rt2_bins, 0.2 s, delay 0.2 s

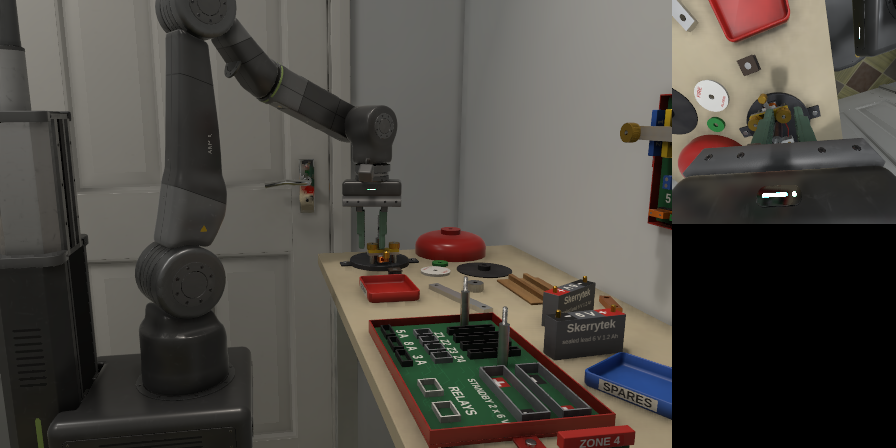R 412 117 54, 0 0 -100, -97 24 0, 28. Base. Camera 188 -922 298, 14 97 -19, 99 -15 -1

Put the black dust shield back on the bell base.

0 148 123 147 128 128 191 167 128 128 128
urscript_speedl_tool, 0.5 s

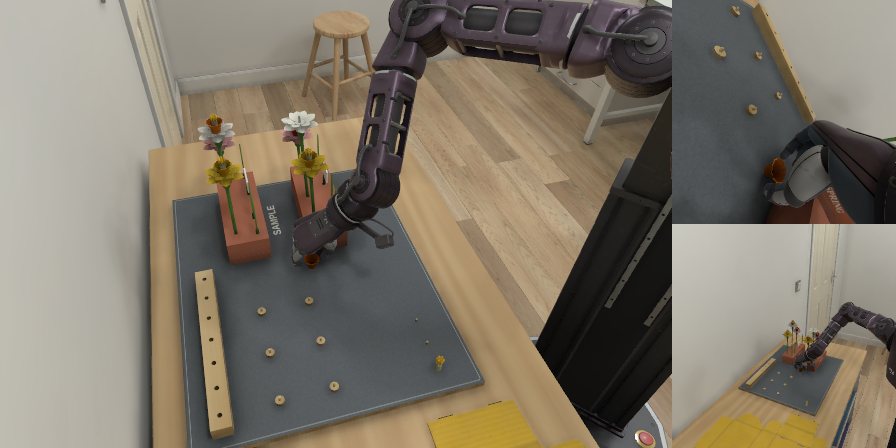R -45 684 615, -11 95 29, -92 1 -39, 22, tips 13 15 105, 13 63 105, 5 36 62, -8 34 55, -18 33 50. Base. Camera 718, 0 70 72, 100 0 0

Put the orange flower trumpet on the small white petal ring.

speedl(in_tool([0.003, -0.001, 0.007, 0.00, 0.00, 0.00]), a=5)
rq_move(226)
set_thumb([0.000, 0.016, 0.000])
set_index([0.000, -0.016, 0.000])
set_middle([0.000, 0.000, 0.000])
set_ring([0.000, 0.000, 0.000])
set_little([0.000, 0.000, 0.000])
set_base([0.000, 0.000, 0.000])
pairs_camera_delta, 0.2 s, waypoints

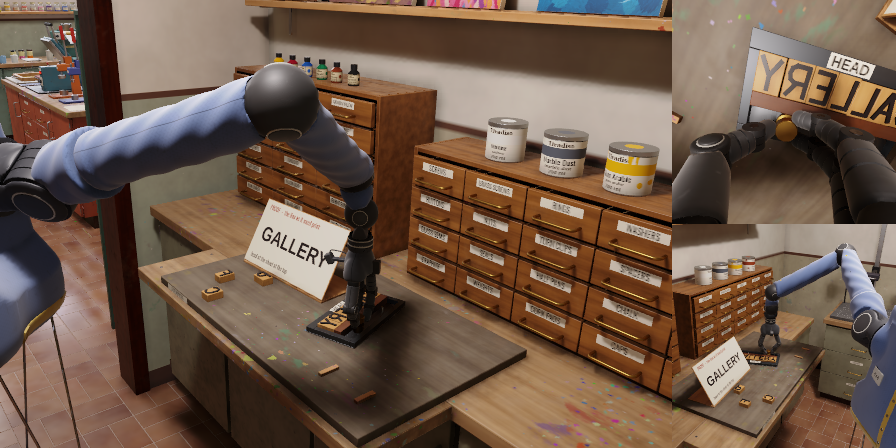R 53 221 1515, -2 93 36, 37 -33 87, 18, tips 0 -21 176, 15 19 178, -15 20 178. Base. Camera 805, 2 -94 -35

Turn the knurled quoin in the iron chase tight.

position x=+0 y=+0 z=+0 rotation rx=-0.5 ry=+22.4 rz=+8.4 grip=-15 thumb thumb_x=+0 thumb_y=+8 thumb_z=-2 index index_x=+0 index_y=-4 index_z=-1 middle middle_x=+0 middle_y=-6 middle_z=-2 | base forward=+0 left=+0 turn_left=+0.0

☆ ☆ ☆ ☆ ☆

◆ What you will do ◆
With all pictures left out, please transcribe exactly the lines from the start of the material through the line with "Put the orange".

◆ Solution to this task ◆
rt2_bins, 0.2 s, delay 0.2 s

R 412 117 54, 0 0 -100, -97 24 0, 28. Base. Camera 188 -922 298, 14 97 -19, 99 -15 -1

Put the black dust shield back on the bell base.

0 148 123 147 128 128 191 167 128 128 128
urscript_speedl_tool, 0.5 s

R -45 684 615, -11 95 29, -92 1 -39, 22, tips 13 15 105, 13 63 105, 5 36 62, -8 34 55, -18 33 50. Base. Camera 718, 0 70 72, 100 0 0

Put the orange flower trumpet on the small white petal ring.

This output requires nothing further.